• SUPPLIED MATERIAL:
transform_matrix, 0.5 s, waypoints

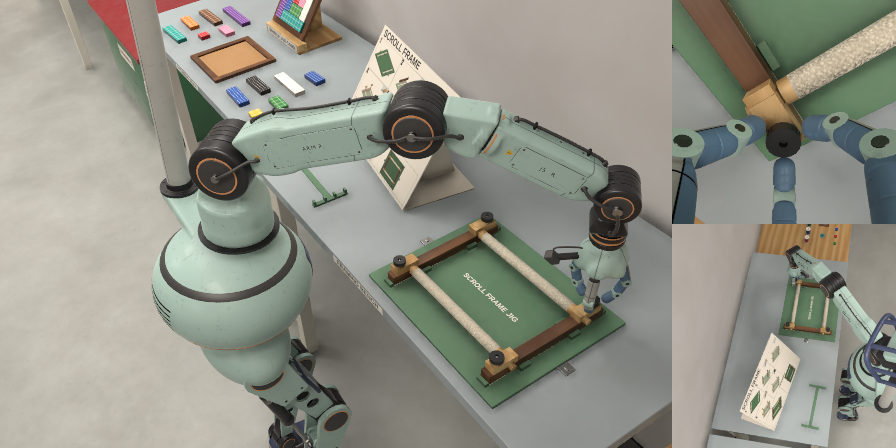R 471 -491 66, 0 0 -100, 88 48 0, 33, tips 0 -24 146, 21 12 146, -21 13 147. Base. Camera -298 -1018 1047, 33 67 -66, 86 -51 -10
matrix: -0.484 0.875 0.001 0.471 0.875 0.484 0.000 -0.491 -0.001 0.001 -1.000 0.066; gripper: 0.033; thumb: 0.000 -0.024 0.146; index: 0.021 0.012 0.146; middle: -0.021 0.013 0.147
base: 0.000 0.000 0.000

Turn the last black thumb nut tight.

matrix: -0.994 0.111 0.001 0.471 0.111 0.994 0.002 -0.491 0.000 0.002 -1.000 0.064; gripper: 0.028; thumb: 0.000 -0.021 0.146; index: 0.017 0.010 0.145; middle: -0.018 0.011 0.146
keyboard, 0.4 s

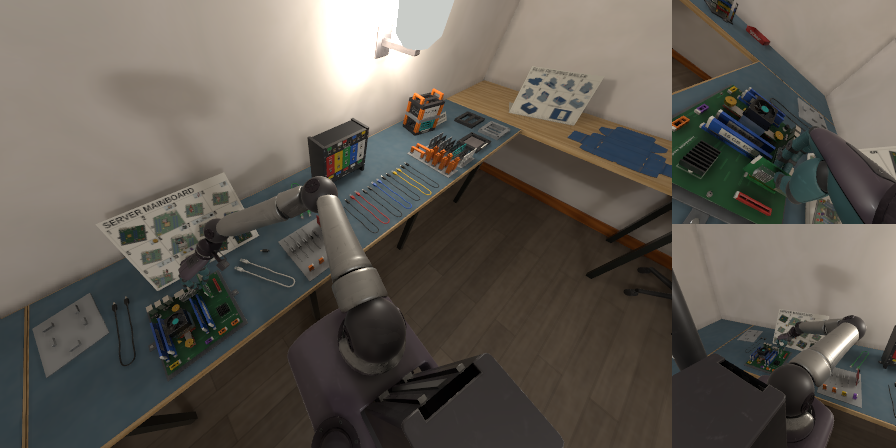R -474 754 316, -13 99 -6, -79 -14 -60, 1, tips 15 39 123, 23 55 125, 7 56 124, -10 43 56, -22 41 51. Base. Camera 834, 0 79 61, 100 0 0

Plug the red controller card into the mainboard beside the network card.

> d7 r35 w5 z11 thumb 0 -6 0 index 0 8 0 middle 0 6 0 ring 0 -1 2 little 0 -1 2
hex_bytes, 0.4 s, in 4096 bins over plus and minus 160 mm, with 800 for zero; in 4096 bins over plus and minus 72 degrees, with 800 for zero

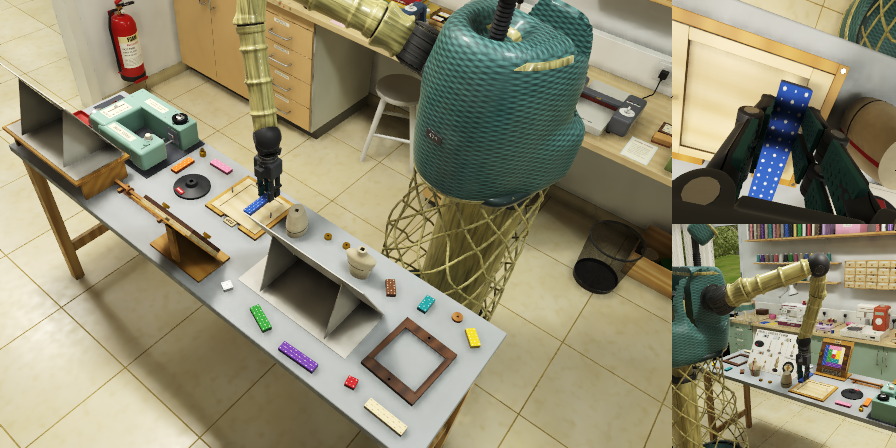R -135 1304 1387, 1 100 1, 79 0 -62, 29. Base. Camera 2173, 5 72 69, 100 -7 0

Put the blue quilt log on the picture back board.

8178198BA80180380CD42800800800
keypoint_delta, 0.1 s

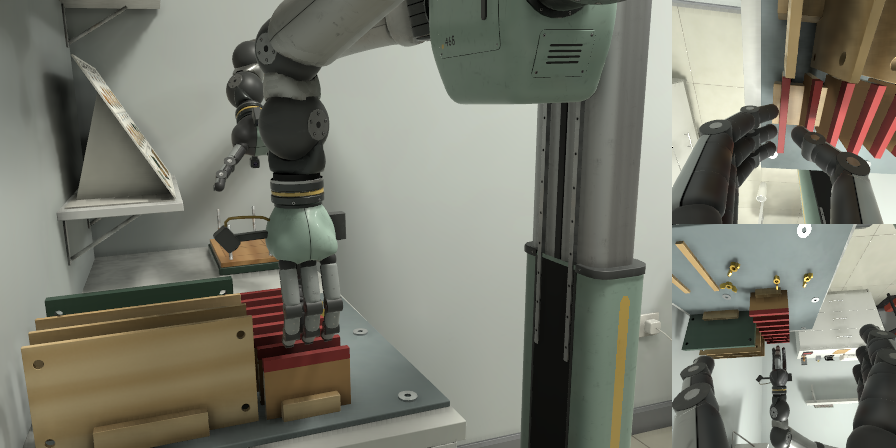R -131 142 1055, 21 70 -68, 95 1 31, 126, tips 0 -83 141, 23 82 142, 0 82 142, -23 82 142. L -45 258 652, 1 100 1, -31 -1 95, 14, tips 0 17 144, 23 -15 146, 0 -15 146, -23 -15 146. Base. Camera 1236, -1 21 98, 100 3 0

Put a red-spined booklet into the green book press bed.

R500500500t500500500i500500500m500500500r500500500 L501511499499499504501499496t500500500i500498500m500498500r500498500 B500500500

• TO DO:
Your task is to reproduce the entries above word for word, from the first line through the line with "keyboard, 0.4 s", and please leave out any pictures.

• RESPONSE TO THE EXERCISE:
transform_matrix, 0.5 s, waypoints

R 471 -491 66, 0 0 -100, 88 48 0, 33, tips 0 -24 146, 21 12 146, -21 13 147. Base. Camera -298 -1018 1047, 33 67 -66, 86 -51 -10
matrix: -0.484 0.875 0.001 0.471 0.875 0.484 0.000 -0.491 -0.001 0.001 -1.000 0.066; gripper: 0.033; thumb: 0.000 -0.024 0.146; index: 0.021 0.012 0.146; middle: -0.021 0.013 0.147
base: 0.000 0.000 0.000

Turn the last black thumb nut tight.

matrix: -0.994 0.111 0.001 0.471 0.111 0.994 0.002 -0.491 0.000 0.002 -1.000 0.064; gripper: 0.028; thumb: 0.000 -0.021 0.146; index: 0.017 0.010 0.145; middle: -0.018 0.011 0.146
keyboard, 0.4 s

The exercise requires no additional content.